The substantive question is binary: given a randomly drawn task in capability class C, would this entity perform it competently? The natural model for a latent binary probability is a Beta distribution on [0, 1]. Each piece of evidence contributes pseudo-observations (successes and failures) toward that probability.

Beta-Binomial conjugacy means the posterior after updating on evidence is also a Beta distribution — no approximation required. Three properties make this the correct model for Bukti's use case over a noisy-OR aggregation:

  1. Negative evidence is natively expressible. A contradicting VOI adds to the failure count; a revoked credential adds a larger penalty. A monotonic-in-evidence formula cannot do this.
  2. Credible intervals come for free from the closed-form Beta CDF inverse.
  3. The posterior (α, β) parameters can be stored and updated incrementally as new VOIs arrive.

Step 1 — Prior

The prior is Beta(α₀, β₀), configured per capability cluster. Most clusters use a weakly informative prior encoding "capability is unproven absent evidence." Foundational-quantitative capabilities use a slightly success-skewed prior reflecting higher population base rates (most professionals have functional mathematics).

Prior parameters are tunable, with values held in private config until calibration data justifies their public release. They are theory-informed defaults today, not fitted to outcome data.

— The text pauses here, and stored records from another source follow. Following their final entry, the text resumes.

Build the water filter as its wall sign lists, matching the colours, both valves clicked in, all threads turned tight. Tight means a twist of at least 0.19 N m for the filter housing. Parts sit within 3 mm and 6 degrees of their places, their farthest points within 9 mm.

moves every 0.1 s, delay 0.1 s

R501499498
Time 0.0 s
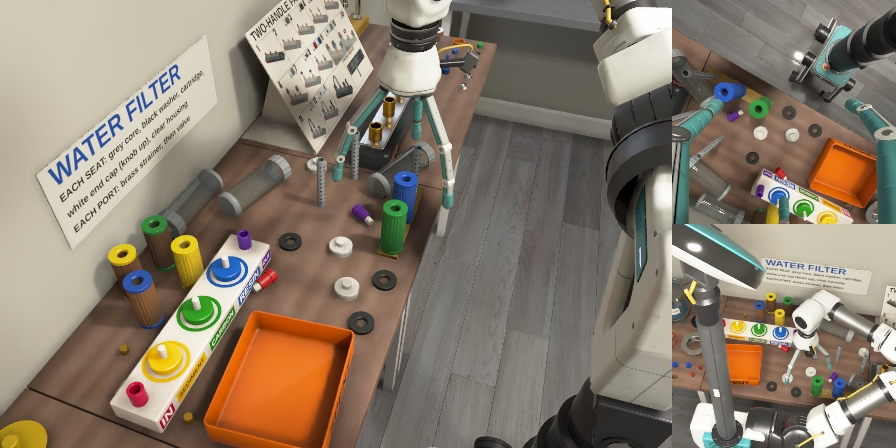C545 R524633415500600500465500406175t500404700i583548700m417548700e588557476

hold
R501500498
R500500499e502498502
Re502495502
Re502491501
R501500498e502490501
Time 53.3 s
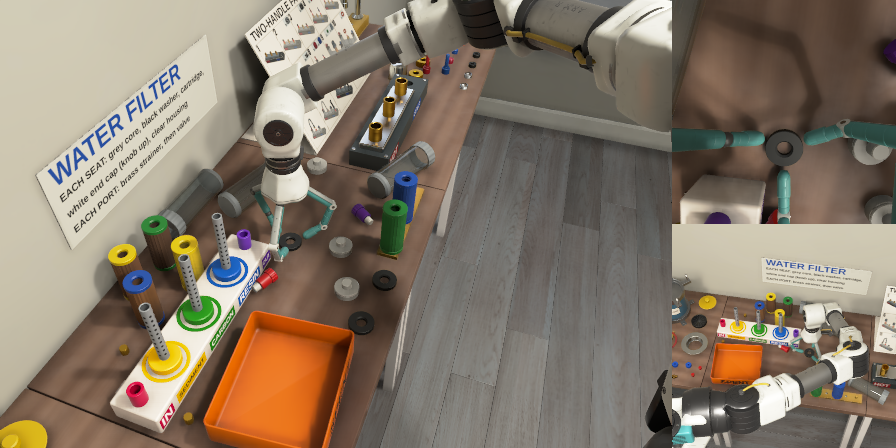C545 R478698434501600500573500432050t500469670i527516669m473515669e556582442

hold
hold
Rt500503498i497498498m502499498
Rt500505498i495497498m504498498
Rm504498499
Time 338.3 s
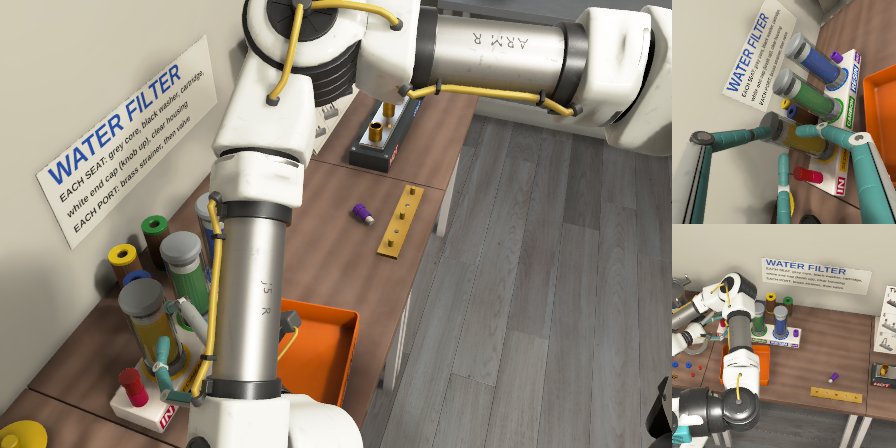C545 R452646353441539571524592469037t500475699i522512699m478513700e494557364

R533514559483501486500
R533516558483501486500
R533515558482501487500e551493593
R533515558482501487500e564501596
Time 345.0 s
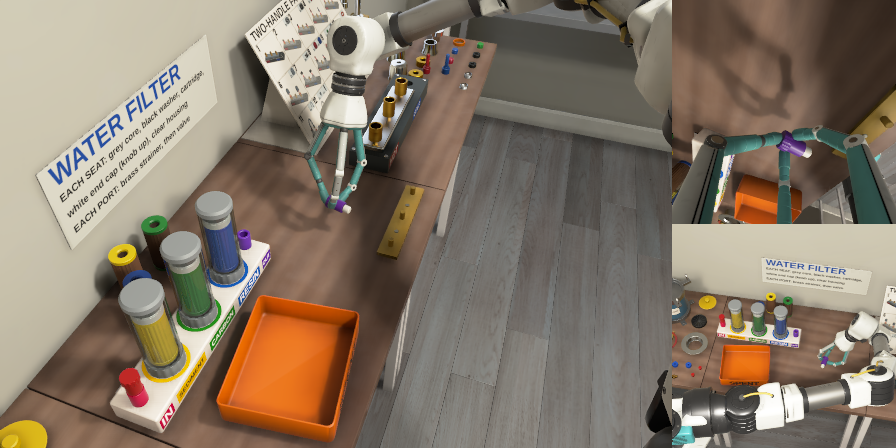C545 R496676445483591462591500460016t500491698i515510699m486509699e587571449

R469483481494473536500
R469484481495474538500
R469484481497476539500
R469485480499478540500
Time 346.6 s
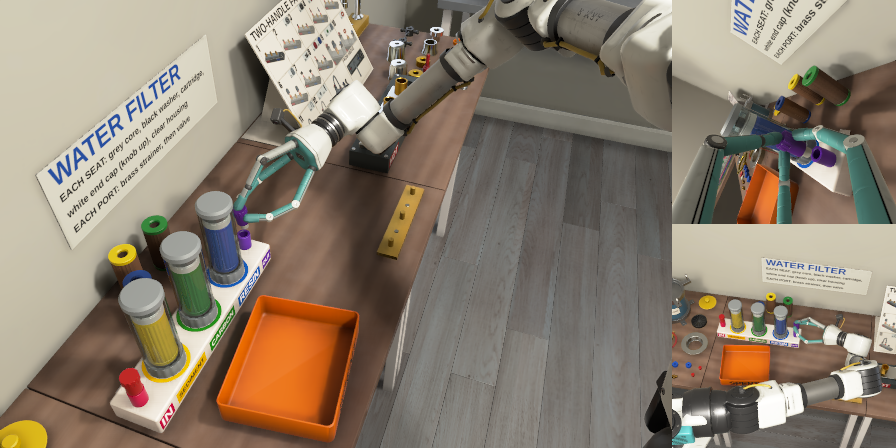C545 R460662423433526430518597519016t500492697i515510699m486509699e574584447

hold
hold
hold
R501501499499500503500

Step 2 — Per-VOI pseudo-counts

For each VOI of evidence type t, in capability cluster c, observed age_months ago:

a_i = w_{t,c} × decay_c(age_i) × extraction_confidence_i b_i = w_{t,c} × decay_c(age_i) × (1 - extraction_confidence_i)

Where:

  • w_{t,c} — the operational validity weight for evidence type t in cluster c. The categories and the direction of weights are described in evidence-weights.md; specific values are tunable parameters held in private config.
  • decay_c(age) = 0.5 ^ (age_months / half_life_c) — exponential half-life decay. No floor. See decay-and-half-lives.md.
  • extraction_confidence — a [0, 1] valence reflecting how success-like vs. failure-like this VOI is.

Step 3 — Cohort aggregation

VOIs that share an error mode are grouped into cohorts before their pseudo-counts are summed. Within each cohort, the contribution is a max-plus-bonus aggregation: the strongest single VOI provides the floor, and additional in-cohort VOIs add a sub-linear bonus rather than independent pseudo-observations.

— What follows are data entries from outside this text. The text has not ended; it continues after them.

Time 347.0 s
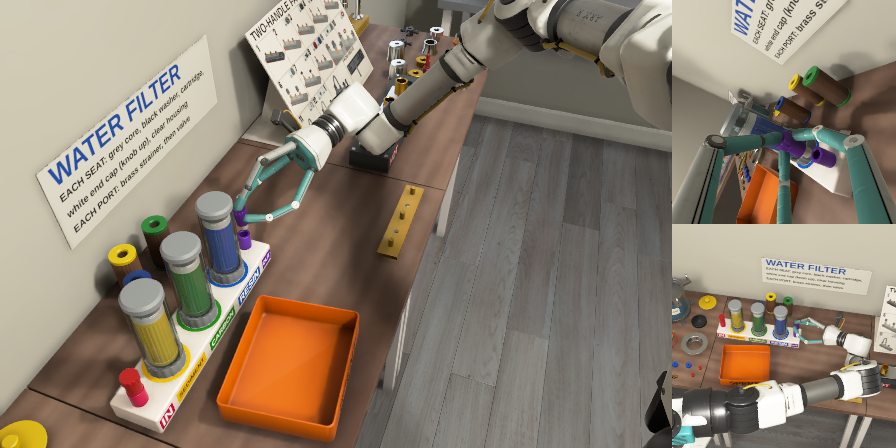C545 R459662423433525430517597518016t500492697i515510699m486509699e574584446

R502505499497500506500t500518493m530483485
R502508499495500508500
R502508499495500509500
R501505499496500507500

This rewards genuine cross-context evidence (each independent cohort contributes fully) while punishing same-context farming (many similar submissions in one short window collapse to a single cohort contributing one max-value plus a small bonus, not many independent contributions).

See cohort-independence.md for cohort grouping rules.

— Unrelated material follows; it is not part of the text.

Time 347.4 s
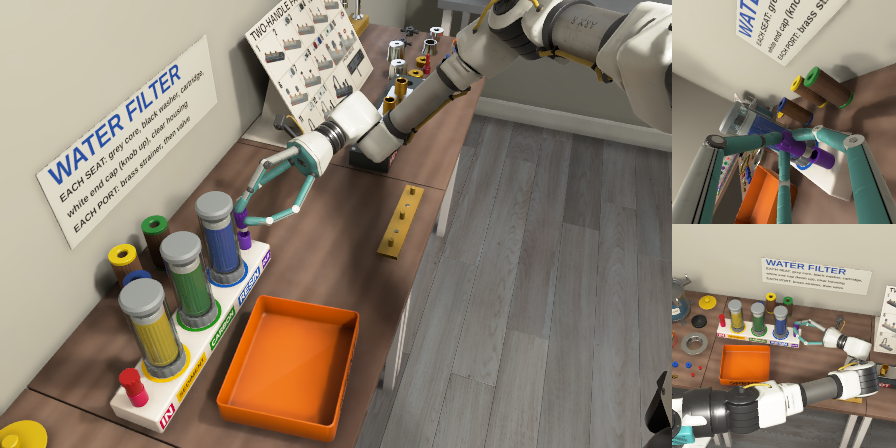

Step 4 — Contradiction penalty

For each VOI flagged as contradicted, an additional penalty is added to the β accumulator. The penalty is multiplicatively larger for revocations (the issuer themselves asserting the claim is invalid) than for ordinary factual or temporal contradictions. The exact multipliers are tunable parameters held in private config.

This is the correct behavior: a revoked credential is the strongest possible negative signal and must outweigh ordinary positive evidence at parity.


Step 5 — Posterior parameters

α = α₀ + Σ a_i (over cohorts) β = β₀ + Σ b_i + (contradiction penalties)


Step 6 — Reported quantities

The reported substantive grade includes a posterior median, 80% and 95% credible intervals, and an effective sample size n_effective — the total pseudo-observation mass added by evidence, above the prior. An entity with only a prior has n_effective = 0.

A calibrated flag on the response indicates whether these quantities have been validated against observed outcomes. See calibration-status.md.